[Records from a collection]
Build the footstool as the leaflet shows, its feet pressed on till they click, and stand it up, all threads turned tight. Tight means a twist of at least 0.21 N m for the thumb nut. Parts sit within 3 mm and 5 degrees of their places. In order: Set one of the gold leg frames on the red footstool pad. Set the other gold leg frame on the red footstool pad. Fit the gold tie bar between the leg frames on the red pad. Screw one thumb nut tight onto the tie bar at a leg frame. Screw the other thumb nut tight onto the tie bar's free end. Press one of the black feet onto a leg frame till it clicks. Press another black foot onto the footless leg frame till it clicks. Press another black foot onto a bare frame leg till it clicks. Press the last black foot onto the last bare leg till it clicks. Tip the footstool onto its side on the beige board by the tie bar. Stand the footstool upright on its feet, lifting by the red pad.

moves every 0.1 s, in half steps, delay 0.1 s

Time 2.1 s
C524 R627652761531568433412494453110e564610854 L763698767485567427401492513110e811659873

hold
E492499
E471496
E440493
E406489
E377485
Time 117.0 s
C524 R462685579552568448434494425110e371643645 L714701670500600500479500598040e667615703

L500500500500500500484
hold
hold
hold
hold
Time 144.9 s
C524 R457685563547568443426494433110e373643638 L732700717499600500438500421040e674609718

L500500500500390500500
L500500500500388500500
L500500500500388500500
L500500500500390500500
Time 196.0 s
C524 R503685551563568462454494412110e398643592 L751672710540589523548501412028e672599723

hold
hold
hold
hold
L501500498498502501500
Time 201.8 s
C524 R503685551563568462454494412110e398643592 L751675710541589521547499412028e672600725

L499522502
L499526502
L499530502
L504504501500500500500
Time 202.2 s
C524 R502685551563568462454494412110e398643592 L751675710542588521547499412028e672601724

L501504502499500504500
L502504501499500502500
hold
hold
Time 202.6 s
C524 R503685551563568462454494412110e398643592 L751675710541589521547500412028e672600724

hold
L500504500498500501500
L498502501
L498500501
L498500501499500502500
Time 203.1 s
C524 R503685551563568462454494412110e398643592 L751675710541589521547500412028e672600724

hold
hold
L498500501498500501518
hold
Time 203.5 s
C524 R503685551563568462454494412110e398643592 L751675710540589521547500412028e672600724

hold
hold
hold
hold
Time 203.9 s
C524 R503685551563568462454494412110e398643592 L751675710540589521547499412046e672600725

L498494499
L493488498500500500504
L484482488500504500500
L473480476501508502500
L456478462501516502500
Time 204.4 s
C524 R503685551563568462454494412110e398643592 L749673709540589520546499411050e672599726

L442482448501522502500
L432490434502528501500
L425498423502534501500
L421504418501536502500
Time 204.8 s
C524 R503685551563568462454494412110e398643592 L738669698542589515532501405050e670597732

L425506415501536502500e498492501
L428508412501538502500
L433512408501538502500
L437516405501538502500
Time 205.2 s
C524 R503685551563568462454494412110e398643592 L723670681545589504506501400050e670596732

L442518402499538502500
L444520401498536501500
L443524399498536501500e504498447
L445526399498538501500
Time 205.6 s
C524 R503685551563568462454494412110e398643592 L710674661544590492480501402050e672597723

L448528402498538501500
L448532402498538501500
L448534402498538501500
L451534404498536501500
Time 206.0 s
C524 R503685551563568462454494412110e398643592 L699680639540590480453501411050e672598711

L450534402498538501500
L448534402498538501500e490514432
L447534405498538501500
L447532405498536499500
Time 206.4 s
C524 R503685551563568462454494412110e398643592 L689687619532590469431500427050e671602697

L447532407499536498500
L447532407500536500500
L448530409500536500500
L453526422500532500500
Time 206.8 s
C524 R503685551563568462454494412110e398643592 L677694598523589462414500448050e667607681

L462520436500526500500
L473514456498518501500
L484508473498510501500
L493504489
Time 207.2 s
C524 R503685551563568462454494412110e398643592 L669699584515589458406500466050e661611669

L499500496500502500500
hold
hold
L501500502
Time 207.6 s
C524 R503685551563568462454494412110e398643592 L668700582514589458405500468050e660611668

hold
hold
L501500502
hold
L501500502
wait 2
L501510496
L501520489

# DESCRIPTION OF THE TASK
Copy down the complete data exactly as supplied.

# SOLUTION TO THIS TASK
Build the footstool as the leaflet shows, its feet pressed on till they click, and stand it up, all threads turned tight. Tight means a twist of at least 0.21 N m for the thumb nut. Parts sit within 3 mm and 5 degrees of their places. In order: Set one of the gold leg frames on the red footstool pad. Set the other gold leg frame on the red footstool pad. Fit the gold tie bar between the leg frames on the red pad. Screw one thumb nut tight onto the tie bar at a leg frame. Screw the other thumb nut tight onto the tie bar's free end. Press one of the black feet onto a leg frame till it clicks. Press another black foot onto the footless leg frame till it clicks. Press another black foot onto a bare frame leg till it clicks. Press the last black foot onto the last bare leg till it clicks. Tip the footstool onto its side on the beige board by the tie bar. Stand the footstool upright on its feet, lifting by the red pad.

moves every 0.1 s, in half steps, delay 0.1 s

Time 2.1 s
C524 R627652761531568433412494453110e564610854 L763698767485567427401492513110e811659873

hold
E492499
E471496
E440493
E406489
E377485
Time 117.0 s
C524 R462685579552568448434494425110e371643645 L714701670500600500479500598040e667615703

L500500500500500500484
hold
hold
hold
hold
Time 144.9 s
C524 R457685563547568443426494433110e373643638 L732700717499600500438500421040e674609718

L500500500500390500500
L500500500500388500500
L500500500500388500500
L500500500500390500500
Time 196.0 s
C524 R503685551563568462454494412110e398643592 L751672710540589523548501412028e672599723

hold
hold
hold
hold
L501500498498502501500
Time 201.8 s
C524 R503685551563568462454494412110e398643592 L751675710541589521547499412028e672600725

L499522502
L499526502
L499530502
L504504501500500500500
Time 202.2 s
C524 R502685551563568462454494412110e398643592 L751675710542588521547499412028e672601724

L501504502499500504500
L502504501499500502500
hold
hold
Time 202.6 s
C524 R503685551563568462454494412110e398643592 L751675710541589521547500412028e672600724

hold
L500504500498500501500
L498502501
L498500501
L498500501499500502500
Time 203.1 s
C524 R503685551563568462454494412110e398643592 L751675710541589521547500412028e672600724

hold
hold
L498500501498500501518
hold
Time 203.5 s
C524 R503685551563568462454494412110e398643592 L751675710540589521547500412028e672600724

hold
hold
hold
hold
Time 203.9 s
C524 R503685551563568462454494412110e398643592 L751675710540589521547499412046e672600725

L498494499
L493488498500500500504
L484482488500504500500
L473480476501508502500
L456478462501516502500
Time 204.4 s
C524 R503685551563568462454494412110e398643592 L749673709540589520546499411050e672599726

L442482448501522502500
L432490434502528501500
L425498423502534501500
L421504418501536502500
Time 204.8 s
C524 R503685551563568462454494412110e398643592 L738669698542589515532501405050e670597732

L425506415501536502500e498492501
L428508412501538502500
L433512408501538502500
L437516405501538502500
Time 205.2 s
C524 R503685551563568462454494412110e398643592 L723670681545589504506501400050e670596732

L442518402499538502500
L444520401498536501500
L443524399498536501500e504498447
L445526399498538501500
Time 205.6 s
C524 R503685551563568462454494412110e398643592 L710674661544590492480501402050e672597723

L448528402498538501500
L448532402498538501500
L448534402498538501500
L451534404498536501500
Time 206.0 s
C524 R503685551563568462454494412110e398643592 L699680639540590480453501411050e672598711

L450534402498538501500
L448534402498538501500e490514432
L447534405498538501500
L447532405498536499500
Time 206.4 s
C524 R503685551563568462454494412110e398643592 L689687619532590469431500427050e671602697

L447532407499536498500
L447532407500536500500
L448530409500536500500
L453526422500532500500
Time 206.8 s
C524 R503685551563568462454494412110e398643592 L677694598523589462414500448050e667607681

L462520436500526500500
L473514456498518501500
L484508473498510501500
L493504489
Time 207.2 s
C524 R503685551563568462454494412110e398643592 L669699584515589458406500466050e661611669

L499500496500502500500
hold
hold
L501500502
Time 207.6 s
C524 R503685551563568462454494412110e398643592 L668700582514589458405500468050e660611668

hold
hold
L501500502
hold
L501500502
wait 2
L501510496
L501520489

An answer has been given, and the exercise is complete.